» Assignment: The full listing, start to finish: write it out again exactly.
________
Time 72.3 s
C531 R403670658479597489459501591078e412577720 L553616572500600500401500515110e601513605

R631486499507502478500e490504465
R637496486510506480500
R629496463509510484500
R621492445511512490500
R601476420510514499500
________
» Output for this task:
Time 72.3 s
C531 R403670658479597489459501591078e412577720 L553616572500600500401500515110e601513605

R631486499507502478500e490504465
R637496486510506480500
R629496463509510484500
R621492445511512490500
R601476420510514499500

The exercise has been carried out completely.